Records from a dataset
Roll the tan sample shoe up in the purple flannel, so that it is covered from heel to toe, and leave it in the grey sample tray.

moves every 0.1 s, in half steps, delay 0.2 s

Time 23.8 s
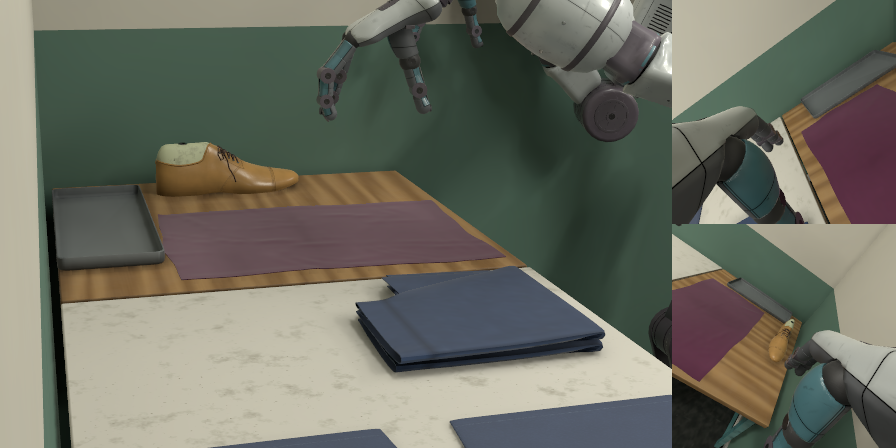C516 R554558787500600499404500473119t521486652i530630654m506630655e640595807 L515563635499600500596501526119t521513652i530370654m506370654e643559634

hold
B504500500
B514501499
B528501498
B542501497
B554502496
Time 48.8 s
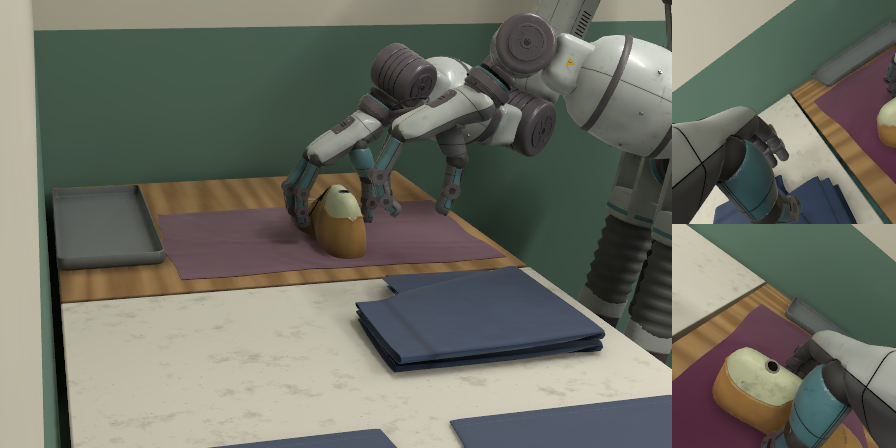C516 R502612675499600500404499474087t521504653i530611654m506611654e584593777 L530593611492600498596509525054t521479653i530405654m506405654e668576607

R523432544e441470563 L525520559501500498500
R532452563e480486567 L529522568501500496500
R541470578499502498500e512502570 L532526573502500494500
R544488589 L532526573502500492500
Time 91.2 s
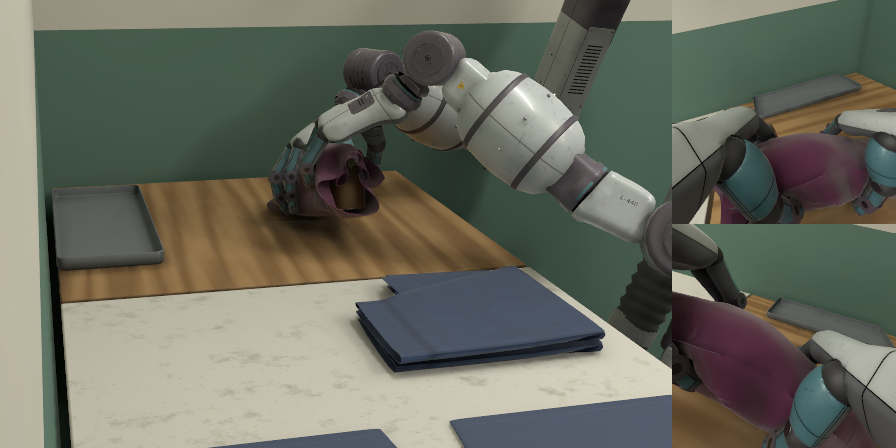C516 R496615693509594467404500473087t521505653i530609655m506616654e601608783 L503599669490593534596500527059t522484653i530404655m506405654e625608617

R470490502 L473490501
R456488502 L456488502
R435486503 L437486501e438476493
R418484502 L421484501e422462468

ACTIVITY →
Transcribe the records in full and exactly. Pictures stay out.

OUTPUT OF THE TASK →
Roll the tan sample shoe up in the purple flannel, so that it is covered from heel to toe, and leave it in the grey sample tray.

moves every 0.1 s, in half steps, delay 0.2 s

Time 23.8 s
C516 R554558787500600499404500473119t521486652i530630654m506630655e640595807 L515563635499600500596501526119t521513652i530370654m506370654e643559634

hold
B504500500
B514501499
B528501498
B542501497
B554502496
Time 48.8 s
C516 R502612675499600500404499474087t521504653i530611654m506611654e584593777 L530593611492600498596509525054t521479653i530405654m506405654e668576607

R523432544e441470563 L525520559501500498500
R532452563e480486567 L529522568501500496500
R541470578499502498500e512502570 L532526573502500494500
R544488589 L532526573502500492500
Time 91.2 s
C516 R496615693509594467404500473087t521505653i530609655m506616654e601608783 L503599669490593534596500527059t522484653i530404655m506405654e625608617

R470490502 L473490501
R456488502 L456488502
R435486503 L437486501e438476493
R418484502 L421484501e422462468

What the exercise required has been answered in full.